Still wet from Gyoll we waited. In the recesses of my mind we stand shivering there even now. Just as all that appears imperishable tends toward its own destruction, those moments that at the time seem the most fleeting recreate themselves - not only in my memory (which in the final accounting loses nothing) but in the throbbing of my heart and the prickling of my hair, making themselves new just as our Commonwealth reconstitutes itself each morning in the shrill tones of its own clarions.

The men had no armor, as I could soon see by the sickly yellow light of the lanterns; but they had pikes, as Drotte had said, and staves and hatchets. Their leader wore a long, double-edged knife in his belt. What interested me more was the massive key threaded on a cord around his neck; it looked as if it might fit the lock of the gate.

Little Eata fidgeted with nervousness, and the leader saw us and lifted his lantern over his head. "We're waiting to get in, good-man," Drotte called. He was the taller, but he made his dark face humble and respectful.

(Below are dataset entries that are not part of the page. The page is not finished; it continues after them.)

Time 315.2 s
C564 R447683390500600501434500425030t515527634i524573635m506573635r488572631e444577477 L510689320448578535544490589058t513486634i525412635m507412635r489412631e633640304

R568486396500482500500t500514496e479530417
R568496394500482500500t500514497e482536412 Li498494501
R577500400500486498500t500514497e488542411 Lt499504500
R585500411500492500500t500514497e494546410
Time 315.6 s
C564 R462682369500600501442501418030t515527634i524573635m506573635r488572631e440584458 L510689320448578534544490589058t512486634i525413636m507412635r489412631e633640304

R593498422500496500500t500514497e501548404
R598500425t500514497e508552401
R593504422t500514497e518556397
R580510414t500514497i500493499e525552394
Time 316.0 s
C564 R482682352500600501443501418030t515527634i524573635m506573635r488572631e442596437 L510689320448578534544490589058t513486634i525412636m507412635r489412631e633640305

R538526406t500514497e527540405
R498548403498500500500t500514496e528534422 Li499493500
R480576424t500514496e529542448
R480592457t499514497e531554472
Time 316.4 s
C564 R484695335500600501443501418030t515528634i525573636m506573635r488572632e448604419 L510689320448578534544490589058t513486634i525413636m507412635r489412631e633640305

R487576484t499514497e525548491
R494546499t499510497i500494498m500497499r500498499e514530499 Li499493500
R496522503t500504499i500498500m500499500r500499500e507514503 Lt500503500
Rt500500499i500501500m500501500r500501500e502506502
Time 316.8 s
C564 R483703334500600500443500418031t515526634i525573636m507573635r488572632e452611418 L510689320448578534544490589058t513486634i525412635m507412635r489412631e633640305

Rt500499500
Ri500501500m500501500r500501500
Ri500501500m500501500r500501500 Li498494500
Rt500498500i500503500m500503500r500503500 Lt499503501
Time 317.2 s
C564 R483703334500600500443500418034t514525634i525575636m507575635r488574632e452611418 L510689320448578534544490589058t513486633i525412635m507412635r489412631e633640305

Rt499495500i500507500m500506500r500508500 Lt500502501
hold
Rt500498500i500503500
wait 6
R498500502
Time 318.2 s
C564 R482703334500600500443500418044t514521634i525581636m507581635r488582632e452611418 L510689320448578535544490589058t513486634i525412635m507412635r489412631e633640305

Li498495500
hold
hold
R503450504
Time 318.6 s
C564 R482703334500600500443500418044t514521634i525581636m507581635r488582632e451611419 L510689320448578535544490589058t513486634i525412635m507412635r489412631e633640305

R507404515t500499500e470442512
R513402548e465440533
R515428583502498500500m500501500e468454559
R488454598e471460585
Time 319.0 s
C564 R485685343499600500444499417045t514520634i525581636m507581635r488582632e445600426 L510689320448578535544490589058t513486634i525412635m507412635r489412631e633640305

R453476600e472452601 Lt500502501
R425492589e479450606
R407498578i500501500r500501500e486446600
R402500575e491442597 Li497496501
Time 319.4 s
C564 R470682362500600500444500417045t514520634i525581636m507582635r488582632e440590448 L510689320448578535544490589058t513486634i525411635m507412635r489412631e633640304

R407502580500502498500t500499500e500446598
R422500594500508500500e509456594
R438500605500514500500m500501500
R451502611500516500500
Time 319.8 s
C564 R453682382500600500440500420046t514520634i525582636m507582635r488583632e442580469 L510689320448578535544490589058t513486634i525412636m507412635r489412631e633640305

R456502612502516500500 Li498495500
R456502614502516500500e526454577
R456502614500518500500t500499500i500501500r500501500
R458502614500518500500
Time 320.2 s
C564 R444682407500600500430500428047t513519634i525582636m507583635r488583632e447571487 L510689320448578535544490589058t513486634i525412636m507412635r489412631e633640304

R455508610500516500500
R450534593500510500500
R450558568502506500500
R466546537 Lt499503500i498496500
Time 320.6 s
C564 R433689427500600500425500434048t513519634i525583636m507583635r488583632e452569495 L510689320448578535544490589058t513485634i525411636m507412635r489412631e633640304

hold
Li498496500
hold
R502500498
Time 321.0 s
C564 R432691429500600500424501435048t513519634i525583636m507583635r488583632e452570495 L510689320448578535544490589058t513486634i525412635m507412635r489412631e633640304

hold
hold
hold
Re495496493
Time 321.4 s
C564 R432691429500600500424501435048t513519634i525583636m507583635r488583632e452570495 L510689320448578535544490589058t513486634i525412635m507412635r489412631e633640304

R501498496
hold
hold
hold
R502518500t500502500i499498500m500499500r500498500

"Not until dawn," the leader said gruffly. "You young fellows had better get home."

"Goodman, the guard was supposed to let us in, but he's not here,"

"You won't be getting in tonight." The leader put his hand on the hilt of his knife before taking a step closer. For a moment I was afraid he knew who we were.

Drotte moved away, and the rest of us stayed behind him. "Who are you, goodman?

You're not soldiers."

"We're the volunteers," one of the others said. "We come to protect our own dead."

"Then you can let us in."

The leader had turned away. "We let no one inside but ourselves." His key squealed in the lock, and the gate creaked back.

Before anyone could stop him Eata darted through. Someone cursed, and the leader and two others sprinted after Eata, but he was too fleet for them. We saw his tow-colored hair and patched shirt zigzag among the sunken graves of paupers, then disappear in the thicket of statuary higher up. Drotte tried to pursue him, but two men grabbed his arms.

"We have to find him. We won't rob you of your dead."

"Why do you want to go in, then?" one volunteer asked.